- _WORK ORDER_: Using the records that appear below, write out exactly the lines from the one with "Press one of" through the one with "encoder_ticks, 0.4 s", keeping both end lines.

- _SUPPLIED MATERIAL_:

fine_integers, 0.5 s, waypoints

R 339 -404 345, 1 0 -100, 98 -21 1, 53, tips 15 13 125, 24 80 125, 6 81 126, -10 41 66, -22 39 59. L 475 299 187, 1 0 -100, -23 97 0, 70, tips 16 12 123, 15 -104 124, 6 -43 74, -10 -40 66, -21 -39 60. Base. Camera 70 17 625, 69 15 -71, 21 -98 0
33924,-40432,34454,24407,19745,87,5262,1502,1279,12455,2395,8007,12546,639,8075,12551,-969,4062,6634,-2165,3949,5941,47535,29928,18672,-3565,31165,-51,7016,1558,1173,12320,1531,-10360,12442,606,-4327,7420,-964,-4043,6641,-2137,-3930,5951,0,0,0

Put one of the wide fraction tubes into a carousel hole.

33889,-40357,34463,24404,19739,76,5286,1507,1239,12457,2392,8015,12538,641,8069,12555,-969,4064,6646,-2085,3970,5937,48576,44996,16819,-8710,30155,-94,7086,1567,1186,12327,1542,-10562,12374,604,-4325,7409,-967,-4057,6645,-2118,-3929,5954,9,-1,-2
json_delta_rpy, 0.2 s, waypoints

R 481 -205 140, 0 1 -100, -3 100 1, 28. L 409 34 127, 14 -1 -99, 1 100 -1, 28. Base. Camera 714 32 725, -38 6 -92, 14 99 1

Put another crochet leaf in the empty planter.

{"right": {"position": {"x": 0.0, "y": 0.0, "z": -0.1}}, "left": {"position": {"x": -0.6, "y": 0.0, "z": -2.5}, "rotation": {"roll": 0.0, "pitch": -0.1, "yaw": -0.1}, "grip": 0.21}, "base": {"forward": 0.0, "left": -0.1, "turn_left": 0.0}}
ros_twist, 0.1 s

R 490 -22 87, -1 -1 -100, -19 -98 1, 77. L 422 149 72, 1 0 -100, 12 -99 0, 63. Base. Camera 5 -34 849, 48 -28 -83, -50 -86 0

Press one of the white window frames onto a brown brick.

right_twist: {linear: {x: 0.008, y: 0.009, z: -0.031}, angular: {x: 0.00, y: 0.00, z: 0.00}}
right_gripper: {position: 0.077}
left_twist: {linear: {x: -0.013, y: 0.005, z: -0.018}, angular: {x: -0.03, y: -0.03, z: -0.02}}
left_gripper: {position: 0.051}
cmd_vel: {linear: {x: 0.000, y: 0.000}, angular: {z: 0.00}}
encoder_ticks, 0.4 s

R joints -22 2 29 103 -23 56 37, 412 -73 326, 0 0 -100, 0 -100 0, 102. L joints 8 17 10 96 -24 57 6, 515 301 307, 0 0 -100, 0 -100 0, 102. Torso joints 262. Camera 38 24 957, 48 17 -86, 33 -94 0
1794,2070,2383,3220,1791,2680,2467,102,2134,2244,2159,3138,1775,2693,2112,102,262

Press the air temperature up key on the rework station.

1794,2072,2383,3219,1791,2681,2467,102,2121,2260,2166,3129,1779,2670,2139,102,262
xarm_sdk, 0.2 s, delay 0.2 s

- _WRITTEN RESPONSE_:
Press one of the white window frames onto a brown brick.

right_twist: {linear: {x: 0.008, y: 0.009, z: -0.031}, angular: {x: 0.00, y: 0.00, z: 0.00}}
right_gripper: {position: 0.077}
left_twist: {linear: {x: -0.013, y: 0.005, z: -0.018}, angular: {x: -0.03, y: -0.03, z: -0.02}}
left_gripper: {position: 0.051}
cmd_vel: {linear: {x: 0.000, y: 0.000}, angular: {z: 0.00}}
encoder_ticks, 0.4 s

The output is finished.